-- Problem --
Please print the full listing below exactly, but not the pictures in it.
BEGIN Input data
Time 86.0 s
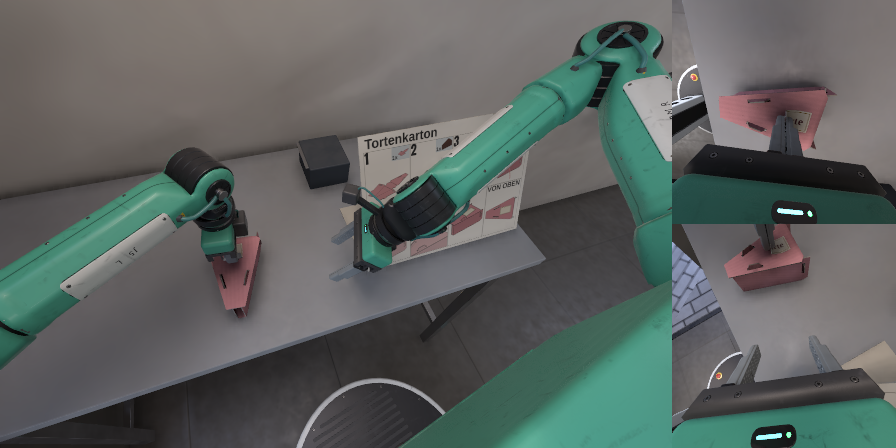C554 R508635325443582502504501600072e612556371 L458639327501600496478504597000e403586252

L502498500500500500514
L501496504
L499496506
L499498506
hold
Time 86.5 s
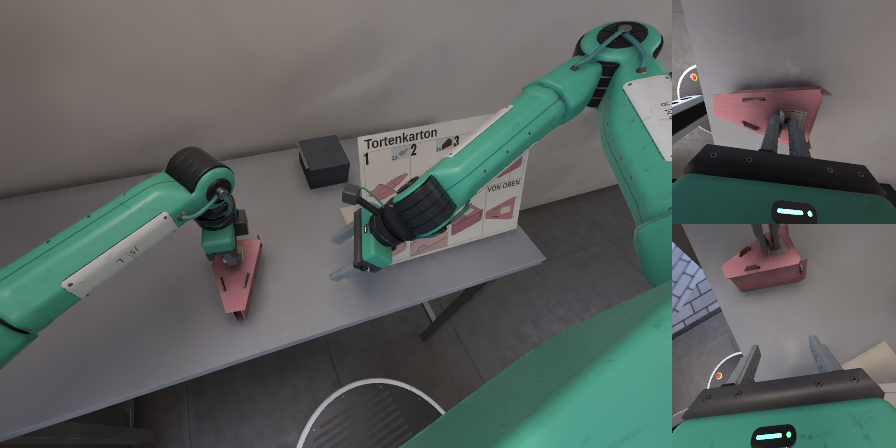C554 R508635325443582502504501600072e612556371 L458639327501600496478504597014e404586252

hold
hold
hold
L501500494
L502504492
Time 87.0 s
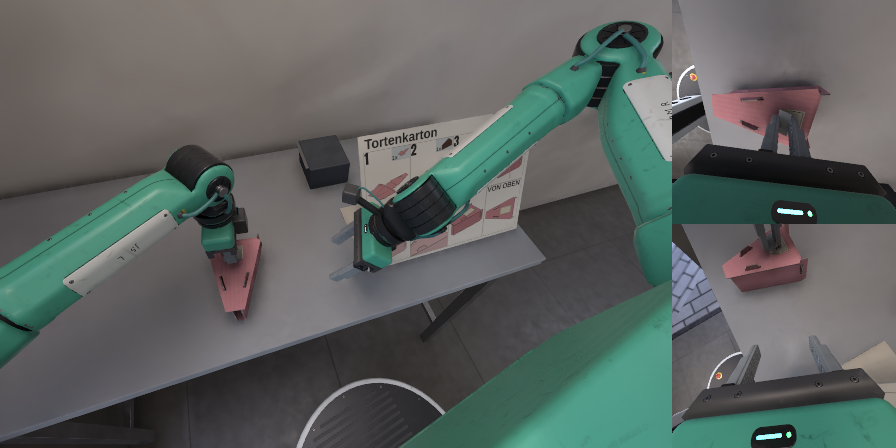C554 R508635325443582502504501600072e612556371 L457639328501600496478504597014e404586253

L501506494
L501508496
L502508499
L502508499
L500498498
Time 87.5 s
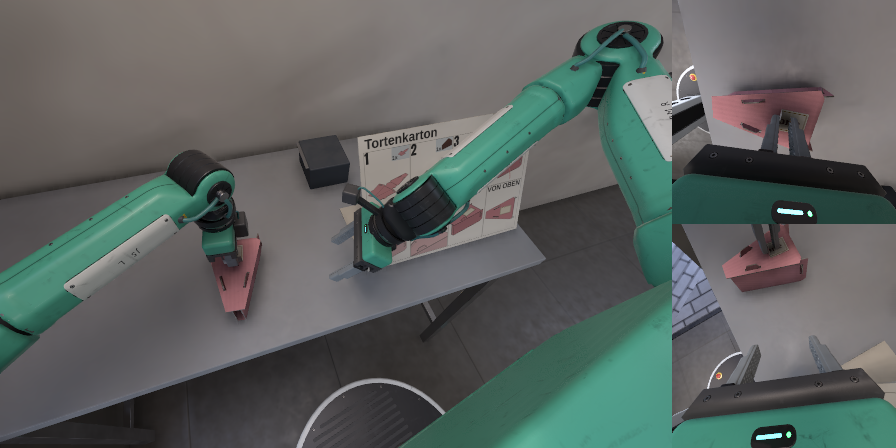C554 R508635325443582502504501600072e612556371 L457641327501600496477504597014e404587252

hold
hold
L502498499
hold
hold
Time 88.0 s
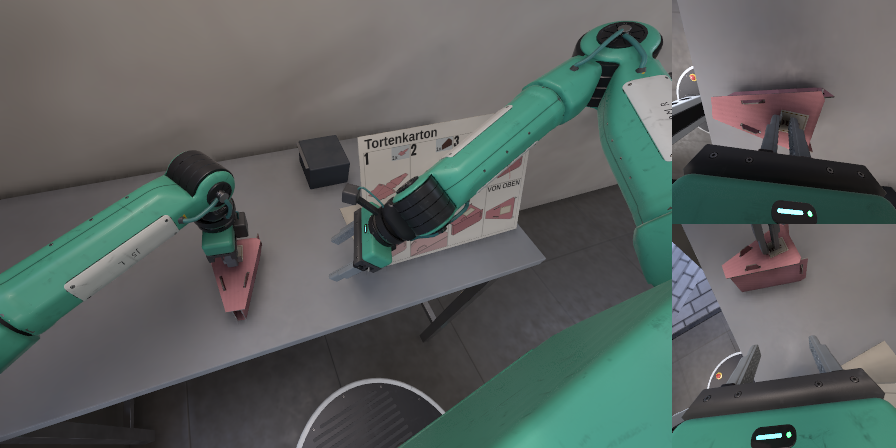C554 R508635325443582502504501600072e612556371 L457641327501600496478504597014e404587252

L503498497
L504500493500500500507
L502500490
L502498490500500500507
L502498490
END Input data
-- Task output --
Time 86.0 s
C554 R508635325443582502504501600072e612556371 L458639327501600496478504597000e403586252

L502498500500500500514
L501496504
L499496506
L499498506
hold
Time 86.5 s
C554 R508635325443582502504501600072e612556371 L458639327501600496478504597014e404586252

hold
hold
hold
L501500494
L502504492
Time 87.0 s
C554 R508635325443582502504501600072e612556371 L457639328501600496478504597014e404586253

L501506494
L501508496
L502508499
L502508499
L500498498
Time 87.5 s
C554 R508635325443582502504501600072e612556371 L457641327501600496477504597014e404587252

hold
hold
L502498499
hold
hold
Time 88.0 s
C554 R508635325443582502504501600072e612556371 L457641327501600496478504597014e404587252

L503498497
L504500493500500500507
L502500490
L502498490500500500507
L502498490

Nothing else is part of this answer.